Overview of S Corporation Taxation
An S corporation (S Corp) is a corporation that has filed to be taxed as an S corporation with the IRS. S corps are pass-through entities, meaning the S corp itself is not taxed on its profits. Instead, the shareholders are taxed on their share of the S corp’s profits.
The main difference between an S corp and C corp is taxation. A C corp pays taxes on its profits, then shareholders pay taxes again on dividends. An S corp avoids double taxation by passing profits directly to shareholders.
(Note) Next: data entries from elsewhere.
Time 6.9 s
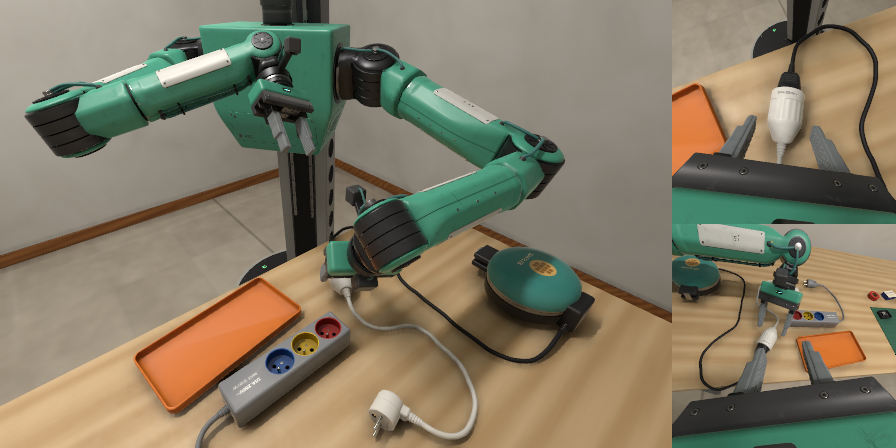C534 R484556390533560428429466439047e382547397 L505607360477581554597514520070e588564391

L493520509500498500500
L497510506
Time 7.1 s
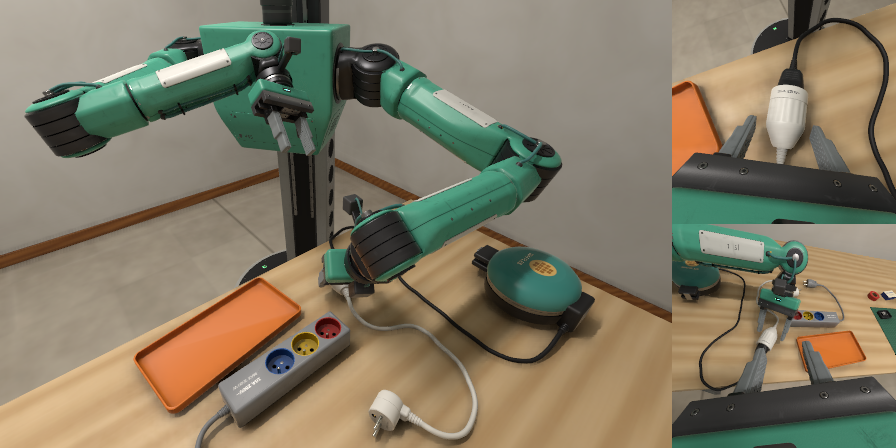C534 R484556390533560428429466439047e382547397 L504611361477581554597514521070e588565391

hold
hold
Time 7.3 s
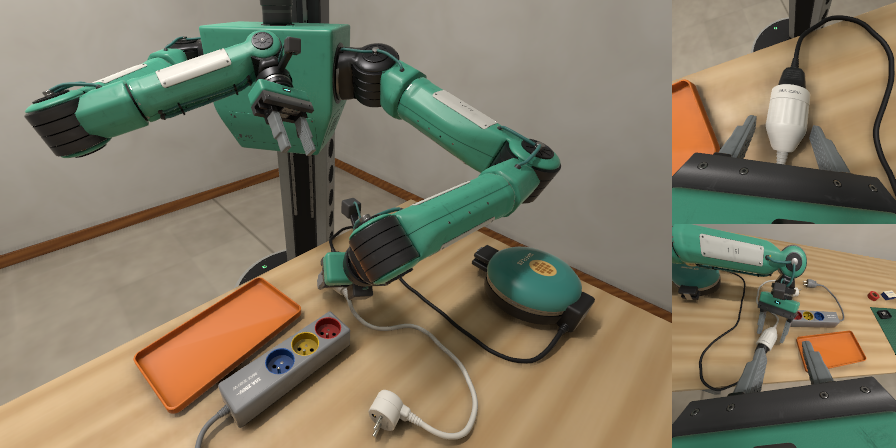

Tax Implications for S Corp Owners
The owners of the S Corp will be taxed based on their percentage of ownership in shares. For example, if the S Corp has profits of $500,000 and there are 4 shareholders, then each shareholder will pay taxes on $100,000 in profits.
Shareholders do not pay self-employment tax on their share of an S-corp’s profits. However, S corp owners that work as employees for the S-corp will need to receive a “reasonable” salary before there can be any profit distributions.
Compensation Structure for S Corp Owners
Shareholders pay taxes on two types of income – wage income and profit distributions. The wage income is subject to payroll tax. Any shareholder/employee of the S Corp must be paid a reasonable salary, which is determined by considering several factors. The profit distribution is not taxed. This means that the dividends are paid out tax-free.
To elect S corp status, a business must file Form 2553 with the IRS, signed by all shareholders. The business must meet requirements like having only eligible shareholders and being a domestic corporation.
In summary, S corps provide tax savings to owners by avoiding double taxation. Owners must pay themselves a reasonable salary subject to payroll taxes. Additional profits are passed to owners as distributions, which avoid payroll taxes. This enables owners to save significantly on taxes.